Type Public (NYSEAEO)
Founded 1977
Headquarters Pittsburgh, Pennsylvania, United States
Area served United States
Canada
Key people Jay L. Schottenstein (Chairman)
John V. O'Donnell (CEO)
Industry Retail
Products Apparel, accessories
Revenue US$2.99 Billion (FY 2009)[1]
Operating income US$302 Million (FY 2009)[1]
Net income US$179 Million (FY 2009)[1]
Total assets US$1.96 Billion (FY 2009) [2]
Total equity US$1.41 Billion (FY 2009)[2]
Employees 12,000
Parent Retail Ventures
Website www.ae.com

American Eagle Outfitters (NYSEAEO) is an American clothing and accessories retailer based in Pittsburgh, Pennsylvania. It was founded in 1977 by Mark and Jerry Silverman as a subsidiary of Retail Ventures, Inc., a company which also owned and operated Silverman's Menswear. The Silvermans sold their ownership interests in 1991.[3]
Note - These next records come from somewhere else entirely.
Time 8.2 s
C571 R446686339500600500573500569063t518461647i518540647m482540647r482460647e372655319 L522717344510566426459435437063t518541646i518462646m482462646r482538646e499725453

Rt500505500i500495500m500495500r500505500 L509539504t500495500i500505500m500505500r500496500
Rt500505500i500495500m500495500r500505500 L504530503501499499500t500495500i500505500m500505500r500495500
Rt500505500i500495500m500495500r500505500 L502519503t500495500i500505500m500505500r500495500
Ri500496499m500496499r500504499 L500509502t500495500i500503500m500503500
American Eagle (also stylized as Am. Eagle, A. Eagle, A.E.O, Amer. Eagle, A.E., æ, and A.E. Outfitters) targets teens and young adults.[4] Some of the best selling products of American Eagle Outfitters are Low-rise jeans, Polo Shirts, Graphic T-shirts (with the AE logo and year established), and swimwear.[citation needed]

Contents

Development

When the Silvermans first opened an American Eagle Outfitters store in 1977, they were looking to diversify their menswear business. Stores were set up in shopping malls and a catalog was established. The chain grew for much of the 1980s. In 1989, the owners decided to refocus their business on American Eagle Outfitters, selling their other retail chains. At this time, there were 137 American Eagle Outfitters stores including 37 in the United States.

Despite the plans for quick growth after the reorganization, American Eagle Outfitters opened only 16 new stores by 1991 and the company was losing money. At this point, the Schottensteins, who had been 50% owners of the chain since 1980, bought out the founding Silverman family's interest. This change in leadership resulted in American Eagle finding its present niche: casual clothing for men and women selling private label clothes. AE opened the first Canadian store in 2001.
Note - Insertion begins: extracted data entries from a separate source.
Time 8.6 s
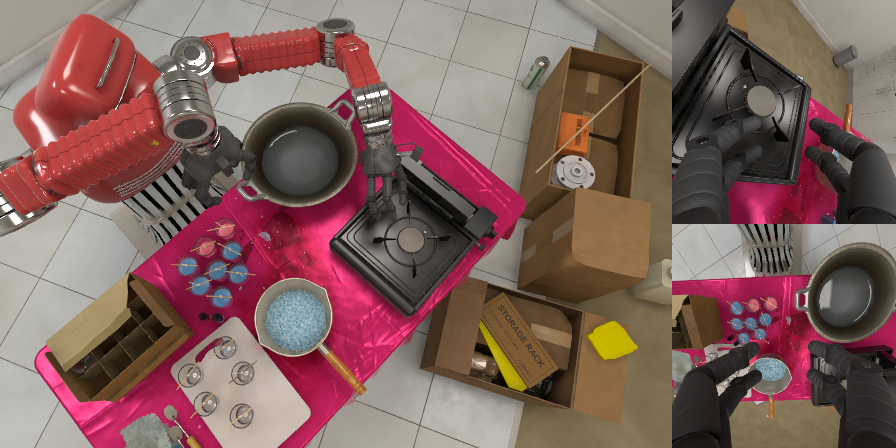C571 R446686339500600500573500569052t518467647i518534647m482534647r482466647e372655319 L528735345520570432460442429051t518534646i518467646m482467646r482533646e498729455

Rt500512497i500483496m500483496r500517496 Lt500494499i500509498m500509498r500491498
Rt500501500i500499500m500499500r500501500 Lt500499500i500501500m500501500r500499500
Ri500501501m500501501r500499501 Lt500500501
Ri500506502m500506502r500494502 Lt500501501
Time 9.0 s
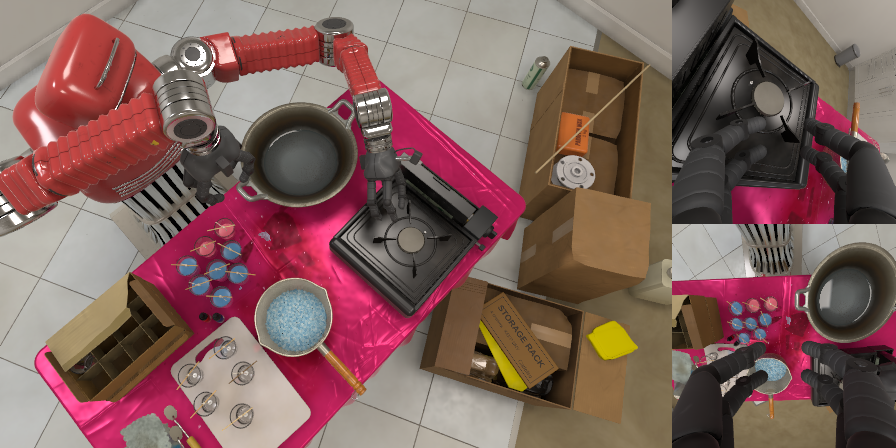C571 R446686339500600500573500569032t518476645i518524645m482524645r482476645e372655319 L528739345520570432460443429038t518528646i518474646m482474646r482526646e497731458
When the company began trading on the NASDAQ stock exchange in the second quarter of 1994, it had 167 stores and a healthy cash flow. With the cash infusion from the IPO, the company opened more than 90 new stores within the next year. Several new executives joined the company in 1995 and '96, leading to another change in the target demographic. The company now wanted to reach more women and focus on people between the ages of 15 and 25.[citation needed] The strategy worked[citation needed], and over the next five years, revenues quintupled to $1 billion by 2000.[3] American Eagle claimed 1101 stores across three brands (American Eagle Outfitters, Aerie, and Martin + Osa) in November 2008 and $3 billion in revenues for the most recent fiscal year.[5]

Store

The store environment is bright when compared to its competitors Abercrombie & Fitch or Hollister Co. Items are placed on white wooden shelving, tables, or clothes racks. American Eagle's catch phrase is "Live Your Life."

Internet

In 1999 the company was able to buy its initials, the two letter domain name AE.com. Only 59 famous Brands worldwide are in the VB.com Internet Hall of Fame owning their 2 letter acronym as an Internet Address.[6]. The AE Online store ships internationally.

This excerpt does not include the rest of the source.